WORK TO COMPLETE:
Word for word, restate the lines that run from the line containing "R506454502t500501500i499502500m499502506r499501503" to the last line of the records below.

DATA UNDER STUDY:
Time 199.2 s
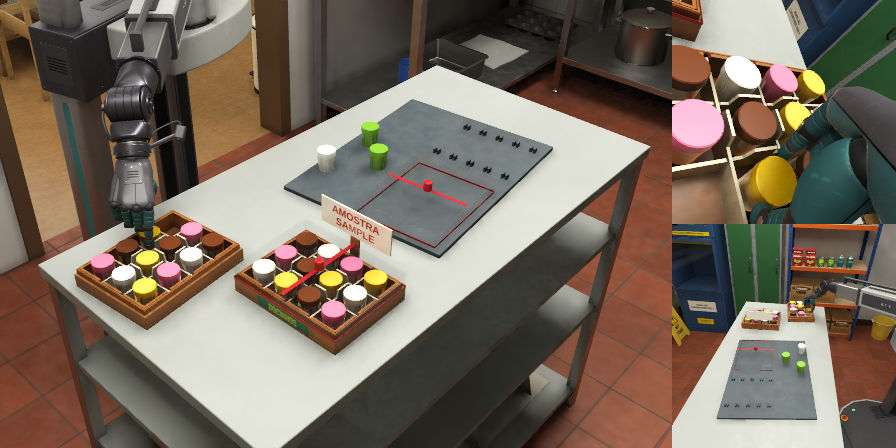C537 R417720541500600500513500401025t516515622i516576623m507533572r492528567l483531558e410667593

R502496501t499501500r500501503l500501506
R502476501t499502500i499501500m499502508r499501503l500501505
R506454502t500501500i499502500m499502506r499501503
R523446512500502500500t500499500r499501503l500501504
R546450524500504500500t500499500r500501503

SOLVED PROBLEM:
R506454502t500501500i499502500m499502506r499501503
R523446512500502500500t500499500r499501503l500501504
R546450524500504500500t500499500r500501503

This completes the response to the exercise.